Just got back from a tasting at a brand new pizza school on the Lower East Side. Pizza a Casa, run by homemade pizza master Mark Bello, makes its official debut tomorrow (Apr. 15.) I met Bello just a couple of weeks ago through my friend, neighbor amd fellow gardener, Charles S., at an event for Grana Padano Italian cheeses. He was immediately interested in our urban garden, and told me stories about his own tomato growing days in Chicago. Bello invited a few folks in tonight to try his gourmet thin crust pies and included me on his list. My favorite: the white pizza which was sweet and creamy, topped with ricotta, butter, house roasted peppers, a little lemon zest and black pepper. Another winner: the pancetta and egg pizza with fried sage. Mmm.
Bello has been teaching the art of pie making for years everywhere from Murray's Cheese Shop to the JCC - where he gives classes in Kosher pizza making. Pizza a Casa, a 450 sq. ft. space at 371 Grand Street, is his first retail location. He offers public classes for up to 12, as well as private events (this weekend he's hosting a bachelorette party for 16.)
Later this summer, when our garden is ripe with produce, we hope to bring in some of our delicious heirloom tomatoes, peppers, basil and more and collaborate on an urban gardening pizza making extravaganza. Can't wait!

Tuesday, April 13, 2010

Botanical Garden's new exhibit

With spring fast upon us, New York is budding out all over. In Central Park the dogwoods are blooming and on my terrace our rose bushes are sending up shoots. But for a more concentrated floral experience, I am told that the New York Botanical Garden will unveil a brand new exhibition, Emily Dickinson's Garden: The Poetry of Flowers, on April 30. The exhibit, a recreation of the famed poet's garden, runs through June 13 and will feature poetry reading and other events. Though I haven't seen it yet, I am certainly a fan of Botanical Garden and can only imagine that it will be worth the trip to the Bronx. For more info, head to

Sunday, April 4, 2010

First planting - Blueberries

Inspired by our neighbors and fellow urban gardeners Charles & Michele S., who last year showed us the blueberry bushes growing on their terrace, we ordered two of our own from Miller Nurseries a couple of weeks ago (see Berry Good Year, Mar. 24, 2010.) We popped into Home Depot last weekend and bought a couple of nice faux stone planters, 18 inches in diameter each, in preparation for the bushes' arrival. Well, they showed up earlier this week, in a brown paper sack. Instructions said to plant them within three weeks. We couldn't wait that long! So, today, we got them into the soil.

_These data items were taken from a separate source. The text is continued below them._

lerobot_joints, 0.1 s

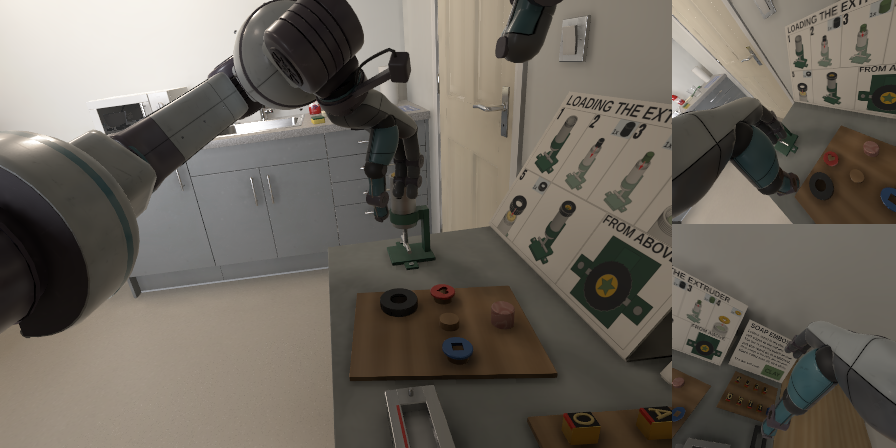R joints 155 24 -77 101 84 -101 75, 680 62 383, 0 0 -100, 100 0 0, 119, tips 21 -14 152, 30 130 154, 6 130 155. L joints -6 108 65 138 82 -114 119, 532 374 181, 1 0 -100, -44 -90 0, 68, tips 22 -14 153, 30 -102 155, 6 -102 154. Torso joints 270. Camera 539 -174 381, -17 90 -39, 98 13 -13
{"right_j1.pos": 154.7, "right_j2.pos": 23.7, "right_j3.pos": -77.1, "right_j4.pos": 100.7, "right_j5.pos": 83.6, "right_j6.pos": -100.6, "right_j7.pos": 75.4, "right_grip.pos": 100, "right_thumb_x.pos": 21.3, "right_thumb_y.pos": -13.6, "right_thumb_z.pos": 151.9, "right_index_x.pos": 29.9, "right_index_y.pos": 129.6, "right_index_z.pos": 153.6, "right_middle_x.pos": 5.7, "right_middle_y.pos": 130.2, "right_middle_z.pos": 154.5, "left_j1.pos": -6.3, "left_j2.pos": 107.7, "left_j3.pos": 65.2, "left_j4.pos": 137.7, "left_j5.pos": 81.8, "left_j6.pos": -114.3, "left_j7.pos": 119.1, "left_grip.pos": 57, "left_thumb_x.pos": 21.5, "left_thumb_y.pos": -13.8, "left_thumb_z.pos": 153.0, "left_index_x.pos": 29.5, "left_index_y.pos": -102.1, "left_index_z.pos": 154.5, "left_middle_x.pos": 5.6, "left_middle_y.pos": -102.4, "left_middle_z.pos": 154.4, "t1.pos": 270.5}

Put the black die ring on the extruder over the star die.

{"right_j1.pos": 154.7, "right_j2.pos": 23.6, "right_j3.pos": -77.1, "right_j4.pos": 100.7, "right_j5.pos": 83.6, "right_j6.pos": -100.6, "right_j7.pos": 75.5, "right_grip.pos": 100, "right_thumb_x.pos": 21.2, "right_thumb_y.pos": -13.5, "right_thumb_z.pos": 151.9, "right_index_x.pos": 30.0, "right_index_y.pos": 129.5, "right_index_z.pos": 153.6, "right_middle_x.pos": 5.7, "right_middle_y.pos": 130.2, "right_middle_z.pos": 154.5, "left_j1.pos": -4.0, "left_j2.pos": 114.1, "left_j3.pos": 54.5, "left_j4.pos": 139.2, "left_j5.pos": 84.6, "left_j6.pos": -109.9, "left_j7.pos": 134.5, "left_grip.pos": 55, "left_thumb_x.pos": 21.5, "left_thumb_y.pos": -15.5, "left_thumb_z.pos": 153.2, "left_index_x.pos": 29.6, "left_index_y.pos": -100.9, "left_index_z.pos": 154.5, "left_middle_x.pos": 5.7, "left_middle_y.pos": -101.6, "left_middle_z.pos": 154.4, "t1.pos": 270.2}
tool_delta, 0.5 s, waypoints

Sure, they look pretty scrawny, and in truth, we're told not to expect much fruit until next year, but I'm still pretty excited about our new addition.

Saturday, April 3, 2010

Tomato seedlings arise

It seems appropriate on this gloriously sunny spring day in New York to write about this season's tomato crop. Just a week after planting, the tomato seedlings have already surfaced and the green shoots are climbing from their tiny peat pellets. Mitch says this is the fastest he's seen the tomato plants sprout in our five growing seasons. We kept them on the heater all week, and they seemed to like that. The heat was very low, so it didn't dry them out at all, but just warmed the soil enough to help them germinate.
This is great because they'll be nice and strong by the time we move them outdoors in late May. We have six varieties: Black Cherry, Aunt Ruby's Yellow Cherry, Aunt Ruby's German Green, Brandywine, Cherokee Purple and Chocolate Stripes. We purchased the seeds online at
We spent some time on the terrace today, weeding, cleaning and rearranging, getting our pots ready for planting time.